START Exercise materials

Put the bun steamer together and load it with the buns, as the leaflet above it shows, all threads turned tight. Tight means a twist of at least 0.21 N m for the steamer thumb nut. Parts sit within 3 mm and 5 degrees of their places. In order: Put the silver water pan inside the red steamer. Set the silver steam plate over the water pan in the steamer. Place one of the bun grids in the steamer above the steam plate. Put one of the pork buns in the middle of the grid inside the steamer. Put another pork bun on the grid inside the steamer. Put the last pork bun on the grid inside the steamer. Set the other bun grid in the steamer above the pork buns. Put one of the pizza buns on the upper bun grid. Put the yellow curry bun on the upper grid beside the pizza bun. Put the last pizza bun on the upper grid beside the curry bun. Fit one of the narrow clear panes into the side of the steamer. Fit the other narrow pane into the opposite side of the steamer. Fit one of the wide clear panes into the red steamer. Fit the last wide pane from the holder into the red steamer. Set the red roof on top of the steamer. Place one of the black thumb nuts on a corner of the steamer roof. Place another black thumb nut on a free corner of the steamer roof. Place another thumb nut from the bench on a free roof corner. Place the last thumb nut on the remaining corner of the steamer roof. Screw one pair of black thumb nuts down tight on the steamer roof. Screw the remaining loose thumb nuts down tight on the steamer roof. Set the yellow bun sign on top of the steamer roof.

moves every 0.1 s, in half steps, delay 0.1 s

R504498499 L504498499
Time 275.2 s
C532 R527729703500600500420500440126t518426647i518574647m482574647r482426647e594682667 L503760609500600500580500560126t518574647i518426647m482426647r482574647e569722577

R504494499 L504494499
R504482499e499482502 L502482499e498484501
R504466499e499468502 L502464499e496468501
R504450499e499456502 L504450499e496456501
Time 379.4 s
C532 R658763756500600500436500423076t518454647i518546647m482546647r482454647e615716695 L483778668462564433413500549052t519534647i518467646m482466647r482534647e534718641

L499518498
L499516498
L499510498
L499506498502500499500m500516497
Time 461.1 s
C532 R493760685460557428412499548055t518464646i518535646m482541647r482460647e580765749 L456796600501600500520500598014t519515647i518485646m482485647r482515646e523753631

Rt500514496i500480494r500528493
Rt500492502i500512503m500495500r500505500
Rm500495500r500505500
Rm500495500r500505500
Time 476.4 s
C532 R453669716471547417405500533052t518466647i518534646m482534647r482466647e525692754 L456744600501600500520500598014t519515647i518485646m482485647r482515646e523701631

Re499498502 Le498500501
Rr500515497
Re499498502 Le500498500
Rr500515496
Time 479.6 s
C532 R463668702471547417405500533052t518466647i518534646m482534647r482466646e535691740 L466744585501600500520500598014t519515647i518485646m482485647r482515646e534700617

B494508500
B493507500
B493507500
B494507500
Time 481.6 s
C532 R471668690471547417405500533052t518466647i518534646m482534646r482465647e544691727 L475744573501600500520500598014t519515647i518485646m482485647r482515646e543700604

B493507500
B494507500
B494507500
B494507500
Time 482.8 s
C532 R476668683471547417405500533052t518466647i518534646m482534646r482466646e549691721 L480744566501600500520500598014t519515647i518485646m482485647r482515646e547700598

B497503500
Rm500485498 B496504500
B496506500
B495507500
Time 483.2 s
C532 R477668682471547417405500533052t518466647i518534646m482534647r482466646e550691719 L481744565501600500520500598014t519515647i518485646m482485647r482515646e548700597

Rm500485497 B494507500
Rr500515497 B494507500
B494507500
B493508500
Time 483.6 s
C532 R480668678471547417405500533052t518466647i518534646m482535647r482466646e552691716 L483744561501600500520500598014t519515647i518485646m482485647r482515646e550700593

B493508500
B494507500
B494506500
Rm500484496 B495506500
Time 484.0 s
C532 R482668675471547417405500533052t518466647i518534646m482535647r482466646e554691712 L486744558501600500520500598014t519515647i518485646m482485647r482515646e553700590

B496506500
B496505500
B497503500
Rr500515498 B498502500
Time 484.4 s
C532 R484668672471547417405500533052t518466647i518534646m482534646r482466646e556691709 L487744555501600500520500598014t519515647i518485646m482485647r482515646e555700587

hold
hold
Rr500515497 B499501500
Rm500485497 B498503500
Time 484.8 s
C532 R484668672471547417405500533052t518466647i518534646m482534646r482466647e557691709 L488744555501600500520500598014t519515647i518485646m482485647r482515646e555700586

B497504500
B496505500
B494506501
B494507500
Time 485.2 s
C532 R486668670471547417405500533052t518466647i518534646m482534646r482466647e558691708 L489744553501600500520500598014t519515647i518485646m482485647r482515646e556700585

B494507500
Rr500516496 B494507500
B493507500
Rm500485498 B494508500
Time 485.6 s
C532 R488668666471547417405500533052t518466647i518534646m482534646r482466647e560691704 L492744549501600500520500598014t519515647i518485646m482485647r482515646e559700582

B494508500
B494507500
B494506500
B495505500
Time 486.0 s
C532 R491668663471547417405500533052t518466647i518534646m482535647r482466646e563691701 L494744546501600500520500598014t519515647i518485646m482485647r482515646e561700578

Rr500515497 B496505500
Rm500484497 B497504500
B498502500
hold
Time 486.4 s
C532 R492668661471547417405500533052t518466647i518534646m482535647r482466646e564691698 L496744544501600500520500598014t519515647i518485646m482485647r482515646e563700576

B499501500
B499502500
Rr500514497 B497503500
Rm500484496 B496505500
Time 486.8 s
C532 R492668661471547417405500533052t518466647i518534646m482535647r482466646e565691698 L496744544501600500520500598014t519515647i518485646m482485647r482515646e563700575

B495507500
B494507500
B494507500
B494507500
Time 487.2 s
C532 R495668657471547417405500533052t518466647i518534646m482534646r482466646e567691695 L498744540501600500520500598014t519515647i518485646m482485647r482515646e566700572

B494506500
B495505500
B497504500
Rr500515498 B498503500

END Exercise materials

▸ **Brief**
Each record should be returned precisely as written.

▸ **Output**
Put the bun steamer together and load it with the buns, as the leaflet above it shows, all threads turned tight. Tight means a twist of at least 0.21 N m for the steamer thumb nut. Parts sit within 3 mm and 5 degrees of their places. In order: Put the silver water pan inside the red steamer. Set the silver steam plate over the water pan in the steamer. Place one of the bun grids in the steamer above the steam plate. Put one of the pork buns in the middle of the grid inside the steamer. Put another pork bun on the grid inside the steamer. Put the last pork bun on the grid inside the steamer. Set the other bun grid in the steamer above the pork buns. Put one of the pizza buns on the upper bun grid. Put the yellow curry bun on the upper grid beside the pizza bun. Put the last pizza bun on the upper grid beside the curry bun. Fit one of the narrow clear panes into the side of the steamer. Fit the other narrow pane into the opposite side of the steamer. Fit one of the wide clear panes into the red steamer. Fit the last wide pane from the holder into the red steamer. Set the red roof on top of the steamer. Place one of the black thumb nuts on a corner of the steamer roof. Place another black thumb nut on a free corner of the steamer roof. Place another thumb nut from the bench on a free roof corner. Place the last thumb nut on the remaining corner of the steamer roof. Screw one pair of black thumb nuts down tight on the steamer roof. Screw the remaining loose thumb nuts down tight on the steamer roof. Set the yellow bun sign on top of the steamer roof.

moves every 0.1 s, in half steps, delay 0.1 s

R504498499 L504498499
Time 275.2 s
C532 R527729703500600500420500440126t518426647i518574647m482574647r482426647e594682667 L503760609500600500580500560126t518574647i518426647m482426647r482574647e569722577

R504494499 L504494499
R504482499e499482502 L502482499e498484501
R504466499e499468502 L502464499e496468501
R504450499e499456502 L504450499e496456501
Time 379.4 s
C532 R658763756500600500436500423076t518454647i518546647m482546647r482454647e615716695 L483778668462564433413500549052t519534647i518467646m482466647r482534647e534718641

L499518498
L499516498
L499510498
L499506498502500499500m500516497
Time 461.1 s
C532 R493760685460557428412499548055t518464646i518535646m482541647r482460647e580765749 L456796600501600500520500598014t519515647i518485646m482485647r482515646e523753631

Rt500514496i500480494r500528493
Rt500492502i500512503m500495500r500505500
Rm500495500r500505500
Rm500495500r500505500
Time 476.4 s
C532 R453669716471547417405500533052t518466647i518534646m482534647r482466647e525692754 L456744600501600500520500598014t519515647i518485646m482485647r482515646e523701631

Re499498502 Le498500501
Rr500515497
Re499498502 Le500498500
Rr500515496
Time 479.6 s
C532 R463668702471547417405500533052t518466647i518534646m482534647r482466646e535691740 L466744585501600500520500598014t519515647i518485646m482485647r482515646e534700617

B494508500
B493507500
B493507500
B494507500
Time 481.6 s
C532 R471668690471547417405500533052t518466647i518534646m482534646r482465647e544691727 L475744573501600500520500598014t519515647i518485646m482485647r482515646e543700604

B493507500
B494507500
B494507500
B494507500
Time 482.8 s
C532 R476668683471547417405500533052t518466647i518534646m482534646r482466646e549691721 L480744566501600500520500598014t519515647i518485646m482485647r482515646e547700598

B497503500
Rm500485498 B496504500
B496506500
B495507500
Time 483.2 s
C532 R477668682471547417405500533052t518466647i518534646m482534647r482466646e550691719 L481744565501600500520500598014t519515647i518485646m482485647r482515646e548700597

Rm500485497 B494507500
Rr500515497 B494507500
B494507500
B493508500
Time 483.6 s
C532 R480668678471547417405500533052t518466647i518534646m482535647r482466646e552691716 L483744561501600500520500598014t519515647i518485646m482485647r482515646e550700593

B493508500
B494507500
B494506500
Rm500484496 B495506500
Time 484.0 s
C532 R482668675471547417405500533052t518466647i518534646m482535647r482466646e554691712 L486744558501600500520500598014t519515647i518485646m482485647r482515646e553700590

B496506500
B496505500
B497503500
Rr500515498 B498502500
Time 484.4 s
C532 R484668672471547417405500533052t518466647i518534646m482534646r482466646e556691709 L487744555501600500520500598014t519515647i518485646m482485647r482515646e555700587

hold
hold
Rr500515497 B499501500
Rm500485497 B498503500
Time 484.8 s
C532 R484668672471547417405500533052t518466647i518534646m482534646r482466647e557691709 L488744555501600500520500598014t519515647i518485646m482485647r482515646e555700586

B497504500
B496505500
B494506501
B494507500
Time 485.2 s
C532 R486668670471547417405500533052t518466647i518534646m482534646r482466647e558691708 L489744553501600500520500598014t519515647i518485646m482485647r482515646e556700585

B494507500
Rr500516496 B494507500
B493507500
Rm500485498 B494508500
Time 485.6 s
C532 R488668666471547417405500533052t518466647i518534646m482534646r482466647e560691704 L492744549501600500520500598014t519515647i518485646m482485647r482515646e559700582

B494508500
B494507500
B494506500
B495505500
Time 486.0 s
C532 R491668663471547417405500533052t518466647i518534646m482535647r482466646e563691701 L494744546501600500520500598014t519515647i518485646m482485647r482515646e561700578

Rr500515497 B496505500
Rm500484497 B497504500
B498502500
hold
Time 486.4 s
C532 R492668661471547417405500533052t518466647i518534646m482535647r482466646e564691698 L496744544501600500520500598014t519515647i518485646m482485647r482515646e563700576

B499501500
B499502500
Rr500514497 B497503500
Rm500484496 B496505500
Time 486.8 s
C532 R492668661471547417405500533052t518466647i518534646m482535647r482466646e565691698 L496744544501600500520500598014t519515647i518485646m482485647r482515646e563700575

B495507500
B494507500
B494507500
B494507500
Time 487.2 s
C532 R495668657471547417405500533052t518466647i518534646m482534646r482466646e567691695 L498744540501600500520500598014t519515647i518485646m482485647r482515646e566700572

B494506500
B495505500
B497504500
Rr500515498 B498503500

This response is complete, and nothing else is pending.